Jennifer L. Holberg and Marcy Taylor


As we write this introduction, it is the end of another academic year, and we are surrounded by papers that need responding to, by exams that need correcting, and by what seem to be the million other tasks that always need doing at the end of a term. Summer—with its promise of travel, of a space for other kinds of work (academic and not), of time for rejuvenation—is almost here. If we could just get these last few things done! So you will forgive us, we hope, if this is not our longest introduction. We all know that some semesters are longer than others—this would not be a truthful journal devoted to teaching if we did not occasionally acknowledge the exhaustion we feel after some terms are over.

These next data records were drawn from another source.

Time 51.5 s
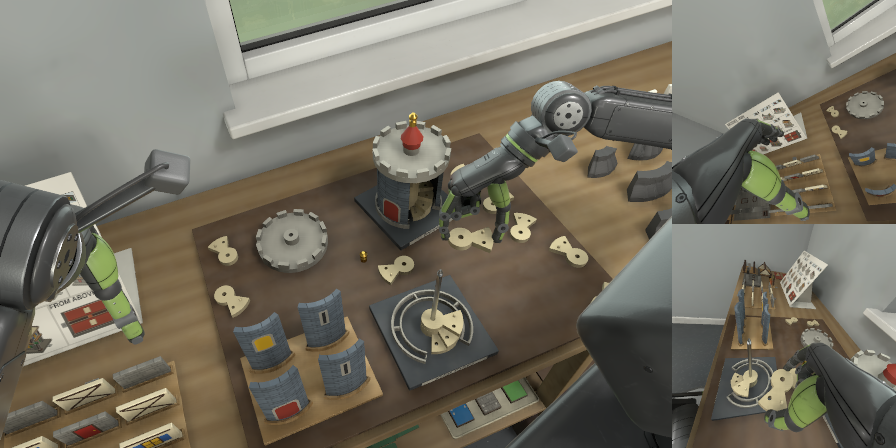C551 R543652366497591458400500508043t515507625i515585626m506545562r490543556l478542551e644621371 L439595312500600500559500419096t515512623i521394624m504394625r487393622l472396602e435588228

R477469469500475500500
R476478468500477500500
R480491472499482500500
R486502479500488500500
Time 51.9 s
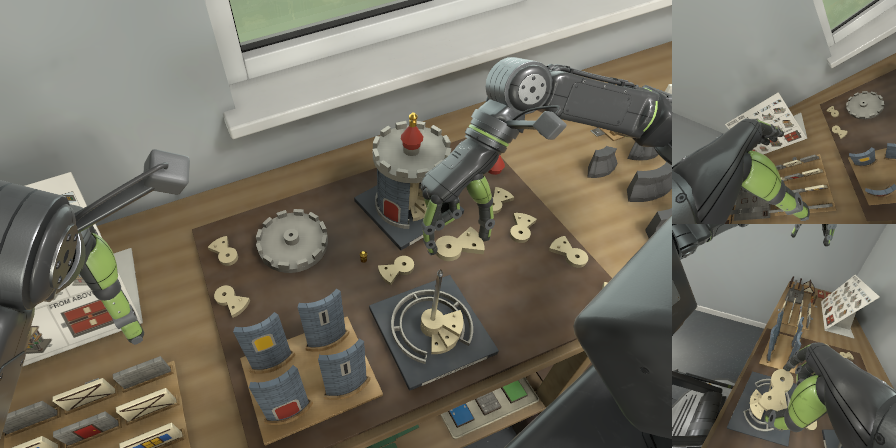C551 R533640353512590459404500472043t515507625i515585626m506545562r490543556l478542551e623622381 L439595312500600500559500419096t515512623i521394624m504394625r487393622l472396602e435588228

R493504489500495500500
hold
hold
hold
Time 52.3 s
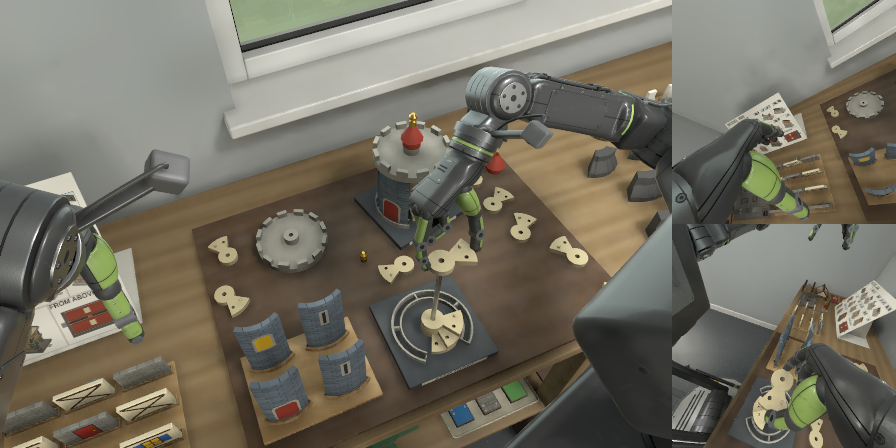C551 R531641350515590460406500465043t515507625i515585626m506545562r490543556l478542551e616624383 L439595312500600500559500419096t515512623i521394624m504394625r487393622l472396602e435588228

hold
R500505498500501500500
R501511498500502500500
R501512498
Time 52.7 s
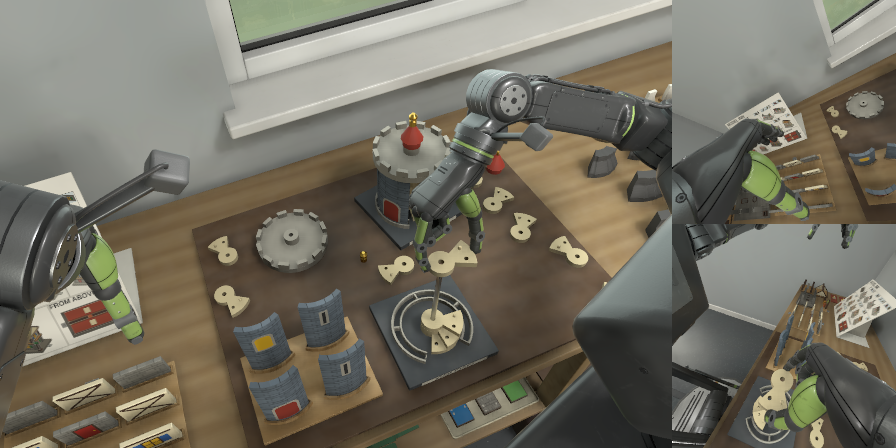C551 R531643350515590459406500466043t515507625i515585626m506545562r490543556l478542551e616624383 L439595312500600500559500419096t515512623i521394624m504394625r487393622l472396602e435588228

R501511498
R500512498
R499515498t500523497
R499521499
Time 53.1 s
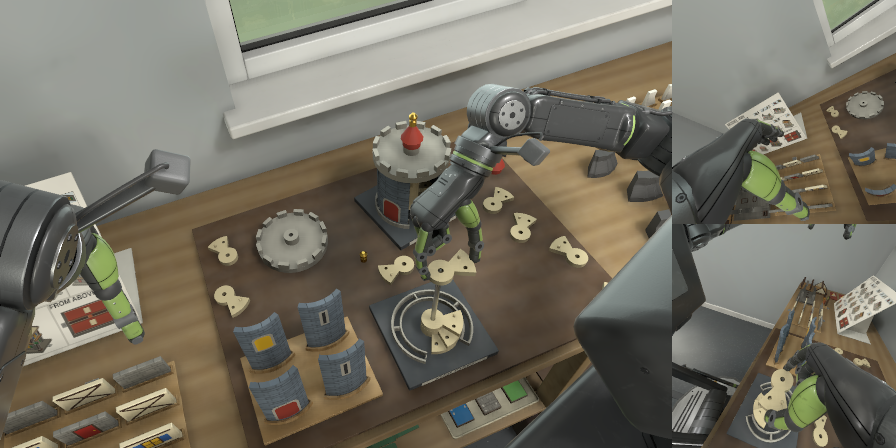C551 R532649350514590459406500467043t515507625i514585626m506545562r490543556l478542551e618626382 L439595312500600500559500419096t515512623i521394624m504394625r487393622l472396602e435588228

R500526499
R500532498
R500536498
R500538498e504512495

You, our readers, though, will have received this issue at the beginning of the new academic year. And if you are like us, you will have found that the lassitude of the spring has given way to the anticipation of the fall. Much of our own excitement each fall comes from facing a new class, thinking and rethinking about things we have taught for years, about new things we will teach for the first time, about the new students we will meet and the students with whom we will have the opportunity to continue our conversations from previous terms. We hope that this issue of Pedagogy will be part of that invigorating reentry into another school year.

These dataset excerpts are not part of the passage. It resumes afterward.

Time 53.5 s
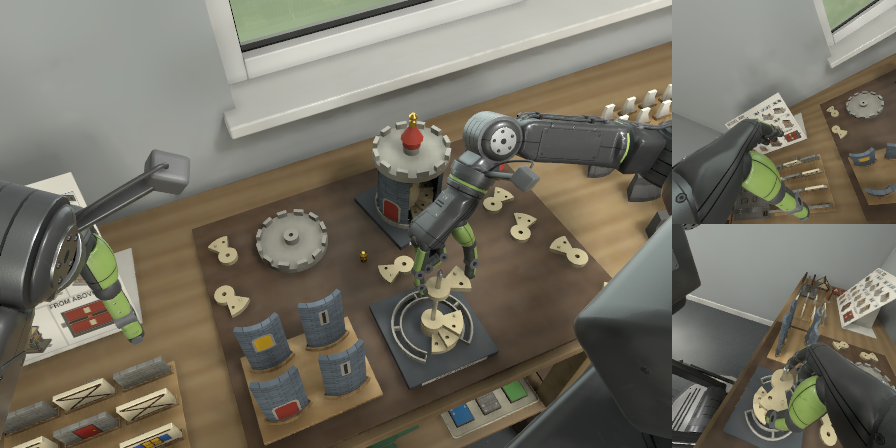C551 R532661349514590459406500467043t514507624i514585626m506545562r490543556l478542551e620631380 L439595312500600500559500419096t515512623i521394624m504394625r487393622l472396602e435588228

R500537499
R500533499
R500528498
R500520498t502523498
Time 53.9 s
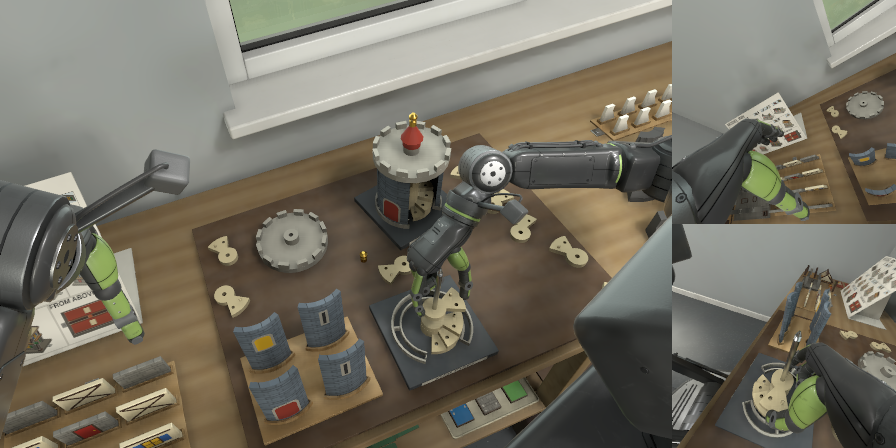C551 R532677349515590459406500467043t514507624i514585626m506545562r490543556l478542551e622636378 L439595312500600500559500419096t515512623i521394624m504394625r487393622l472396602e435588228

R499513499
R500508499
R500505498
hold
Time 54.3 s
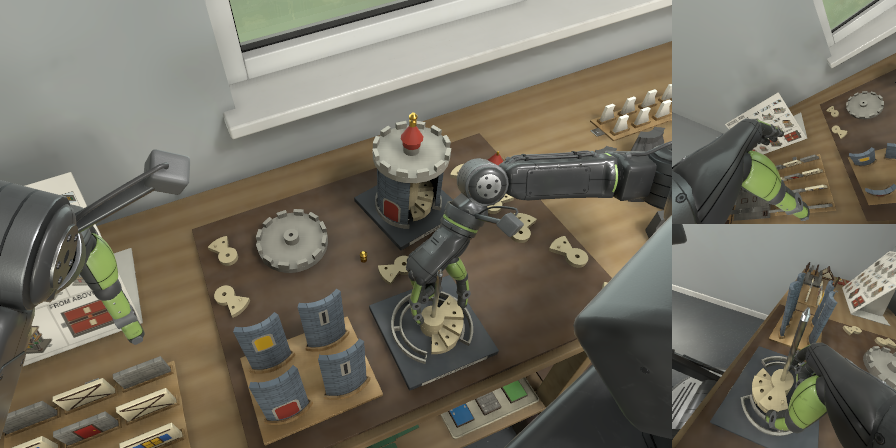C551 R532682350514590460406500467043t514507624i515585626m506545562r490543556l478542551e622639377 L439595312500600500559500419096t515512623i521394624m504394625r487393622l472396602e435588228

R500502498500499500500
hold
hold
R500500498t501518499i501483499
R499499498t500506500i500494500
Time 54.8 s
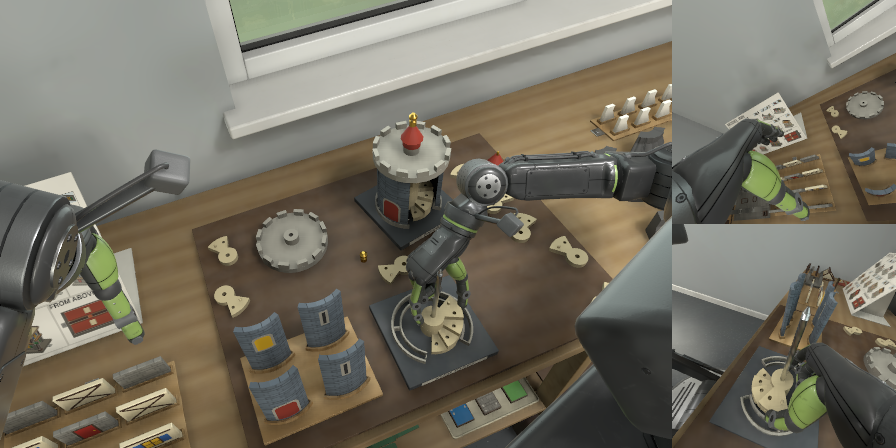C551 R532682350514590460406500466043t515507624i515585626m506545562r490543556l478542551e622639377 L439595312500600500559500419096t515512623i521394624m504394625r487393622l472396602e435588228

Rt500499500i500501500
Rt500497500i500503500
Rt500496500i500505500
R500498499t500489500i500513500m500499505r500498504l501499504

In putting this issue together, we were struck by how well all the articles in it fulfilled the journal's mandate, set forth on the masthead, both to make connections across subfields of English studies and to provide "spirited and informed debate from a multiplicity of positions and perspectives." [End Page 295] Brenda Jo Brueggemann and Debra A. Moddelmog, for example, discuss the commonalities between their pedagogical approaches as shaped by disability studies and queer theory; Kevin Brooks examines the relationship between genre studies and hypertext; Barbara B. Duffelmeyer brings the work of critical pedagogy to bear on computer-enhanced composition classrooms; and Benton Jay Komins, Adam Knee, Sharon L. Mazer, David G. Nicholls, and Stephanie C. Palmer investigate what Mazer describes as how pedagogically we can "engage with the dialectic between the global and the local on a daily basis." These articles all provide not only new ways of thinking about the individual subjects under examination but, more important, exciting models of scholarly hybridity.

Finally, Mariolina Rizzi Salvatori, maintaining the provocative tradition of "spirited and informed debate" that the previous commentaries in this journal have established, critiques the notion that the scholarship of teaching is a relatively new endeavor and goes on not only to survey its history but, significantly, to suggest concretely a future for what she calls "pedagogy as reflexive praxis."

We hope that this issue of Pedagogy will give you new ways, then, of thinking "reflexively" and "practically." Happy teaching. We'll talk again at the end of this term.